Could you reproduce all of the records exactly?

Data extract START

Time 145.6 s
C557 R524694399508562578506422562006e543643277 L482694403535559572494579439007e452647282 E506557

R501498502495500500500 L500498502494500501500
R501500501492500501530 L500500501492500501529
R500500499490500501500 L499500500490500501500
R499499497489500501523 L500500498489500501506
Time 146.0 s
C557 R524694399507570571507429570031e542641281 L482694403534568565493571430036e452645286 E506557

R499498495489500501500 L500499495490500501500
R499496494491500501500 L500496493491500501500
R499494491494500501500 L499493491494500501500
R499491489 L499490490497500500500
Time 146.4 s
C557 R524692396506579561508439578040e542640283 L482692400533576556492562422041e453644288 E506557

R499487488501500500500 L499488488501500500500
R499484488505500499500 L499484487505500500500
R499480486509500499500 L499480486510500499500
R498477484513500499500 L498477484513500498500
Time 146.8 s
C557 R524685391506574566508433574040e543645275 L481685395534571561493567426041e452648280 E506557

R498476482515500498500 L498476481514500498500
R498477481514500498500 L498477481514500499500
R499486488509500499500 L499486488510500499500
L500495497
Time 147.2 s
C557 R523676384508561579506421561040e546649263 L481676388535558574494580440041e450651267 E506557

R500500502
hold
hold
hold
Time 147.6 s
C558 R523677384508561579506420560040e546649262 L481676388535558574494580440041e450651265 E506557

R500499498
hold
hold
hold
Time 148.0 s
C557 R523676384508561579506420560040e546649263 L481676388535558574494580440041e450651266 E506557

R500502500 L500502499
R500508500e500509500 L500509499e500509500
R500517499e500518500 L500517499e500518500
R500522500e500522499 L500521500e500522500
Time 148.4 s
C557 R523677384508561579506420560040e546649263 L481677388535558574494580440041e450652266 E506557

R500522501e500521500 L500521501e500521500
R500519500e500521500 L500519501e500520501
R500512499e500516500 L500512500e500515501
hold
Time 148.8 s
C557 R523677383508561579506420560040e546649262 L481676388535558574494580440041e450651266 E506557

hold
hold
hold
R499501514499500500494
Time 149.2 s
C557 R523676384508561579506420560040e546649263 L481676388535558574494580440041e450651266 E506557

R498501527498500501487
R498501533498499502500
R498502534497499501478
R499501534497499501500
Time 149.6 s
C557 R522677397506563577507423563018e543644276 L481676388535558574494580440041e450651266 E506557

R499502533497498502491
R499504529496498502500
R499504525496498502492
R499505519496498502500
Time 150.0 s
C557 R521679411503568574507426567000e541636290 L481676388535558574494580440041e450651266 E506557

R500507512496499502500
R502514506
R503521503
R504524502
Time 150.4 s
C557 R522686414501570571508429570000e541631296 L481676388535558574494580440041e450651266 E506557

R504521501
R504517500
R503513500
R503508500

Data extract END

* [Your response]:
Time 145.6 s
C557 R524694399508562578506422562006e543643277 L482694403535559572494579439007e452647282 E506557

R501498502495500500500 L500498502494500501500
R501500501492500501530 L500500501492500501529
R500500499490500501500 L499500500490500501500
R499499497489500501523 L500500498489500501506
Time 146.0 s
C557 R524694399507570571507429570031e542641281 L482694403534568565493571430036e452645286 E506557

R499498495489500501500 L500499495490500501500
R499496494491500501500 L500496493491500501500
R499494491494500501500 L499493491494500501500
R499491489 L499490490497500500500
Time 146.4 s
C557 R524692396506579561508439578040e542640283 L482692400533576556492562422041e453644288 E506557

R499487488501500500500 L499488488501500500500
R499484488505500499500 L499484487505500500500
R499480486509500499500 L499480486510500499500
R498477484513500499500 L498477484513500498500
Time 146.8 s
C557 R524685391506574566508433574040e543645275 L481685395534571561493567426041e452648280 E506557

R498476482515500498500 L498476481514500498500
R498477481514500498500 L498477481514500499500
R499486488509500499500 L499486488510500499500
L500495497
Time 147.2 s
C557 R523676384508561579506421561040e546649263 L481676388535558574494580440041e450651267 E506557

R500500502
hold
hold
hold
Time 147.6 s
C558 R523677384508561579506420560040e546649262 L481676388535558574494580440041e450651265 E506557

R500499498
hold
hold
hold
Time 148.0 s
C557 R523676384508561579506420560040e546649263 L481676388535558574494580440041e450651266 E506557

R500502500 L500502499
R500508500e500509500 L500509499e500509500
R500517499e500518500 L500517499e500518500
R500522500e500522499 L500521500e500522500
Time 148.4 s
C557 R523677384508561579506420560040e546649263 L481677388535558574494580440041e450652266 E506557

R500522501e500521500 L500521501e500521500
R500519500e500521500 L500519501e500520501
R500512499e500516500 L500512500e500515501
hold
Time 148.8 s
C557 R523677383508561579506420560040e546649262 L481676388535558574494580440041e450651266 E506557

hold
hold
hold
R499501514499500500494
Time 149.2 s
C557 R523676384508561579506420560040e546649263 L481676388535558574494580440041e450651266 E506557

R498501527498500501487
R498501533498499502500
R498502534497499501478
R499501534497499501500
Time 149.6 s
C557 R522677397506563577507423563018e543644276 L481676388535558574494580440041e450651266 E506557

R499502533497498502491
R499504529496498502500
R499504525496498502492
R499505519496498502500
Time 150.0 s
C557 R521679411503568574507426567000e541636290 L481676388535558574494580440041e450651266 E506557

R500507512496499502500
R502514506
R503521503
R504524502
Time 150.4 s
C557 R522686414501570571508429570000e541631296 L481676388535558574494580440041e450651266 E506557

R504521501
R504517500
R503513500
R503508500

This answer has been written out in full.